Coming from an embedded background gives you a very different perspective on things. I too have a strong embedded programming background. This, among other things, makes you keenly aware of the CPU and resource cost of your code.
If you've ever spent a day hunting for clock cycles to trim you know how that one can affect run time dramatically with a little attention. After a while this sort of thing becomes second nature.
It pre-computes all that can be pre-computed outside the loop and then, once inside the loop, it uses a calculated index to address the array. The index only requires a comparison and, if going in reverse order, a subtraction, which are computationally cheap. If absolute performance was the goal --at the expense of a few more bytes of code-- this could be tightened further.
One of the problems with programmers that don't have a low-level background, and, in particular, those who grew-up, if you will, with object-oriented programming, is that they don't generally have a connection with the cost of their code.
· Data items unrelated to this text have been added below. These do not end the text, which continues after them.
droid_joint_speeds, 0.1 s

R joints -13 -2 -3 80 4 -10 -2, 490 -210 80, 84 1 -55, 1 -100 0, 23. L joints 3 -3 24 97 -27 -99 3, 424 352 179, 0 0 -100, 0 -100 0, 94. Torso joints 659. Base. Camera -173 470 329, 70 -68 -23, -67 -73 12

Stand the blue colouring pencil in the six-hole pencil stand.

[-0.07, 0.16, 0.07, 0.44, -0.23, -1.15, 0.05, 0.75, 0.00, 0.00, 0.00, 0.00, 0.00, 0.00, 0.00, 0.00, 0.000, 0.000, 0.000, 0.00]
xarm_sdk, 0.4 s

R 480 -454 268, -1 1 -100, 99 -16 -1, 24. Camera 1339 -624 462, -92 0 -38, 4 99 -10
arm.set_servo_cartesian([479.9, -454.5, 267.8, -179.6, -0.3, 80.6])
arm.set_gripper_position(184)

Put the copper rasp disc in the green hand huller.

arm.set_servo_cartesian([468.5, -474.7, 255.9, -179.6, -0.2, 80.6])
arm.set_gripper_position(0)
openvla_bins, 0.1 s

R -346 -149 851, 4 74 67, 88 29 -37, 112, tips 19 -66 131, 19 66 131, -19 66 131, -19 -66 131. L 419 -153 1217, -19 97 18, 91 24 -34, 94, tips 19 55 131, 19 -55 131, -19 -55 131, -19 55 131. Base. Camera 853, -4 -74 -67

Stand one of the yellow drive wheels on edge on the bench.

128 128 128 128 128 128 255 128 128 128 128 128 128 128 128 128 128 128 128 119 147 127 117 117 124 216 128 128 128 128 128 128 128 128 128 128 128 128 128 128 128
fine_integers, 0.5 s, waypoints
Object oriented programming is great for the programmer, but the computer doesn't need it. It exists purely for the programmer's benefit. The computer would execute functionally equivalent non-OO code just fine and much, much faster. Case in point: Objective-C classes. I forget where the stats are but I remember that in some cases things run 400 times slower if you use certain "NS" classes. Four hundred times slower is a pretty serious price to pay for human convenience.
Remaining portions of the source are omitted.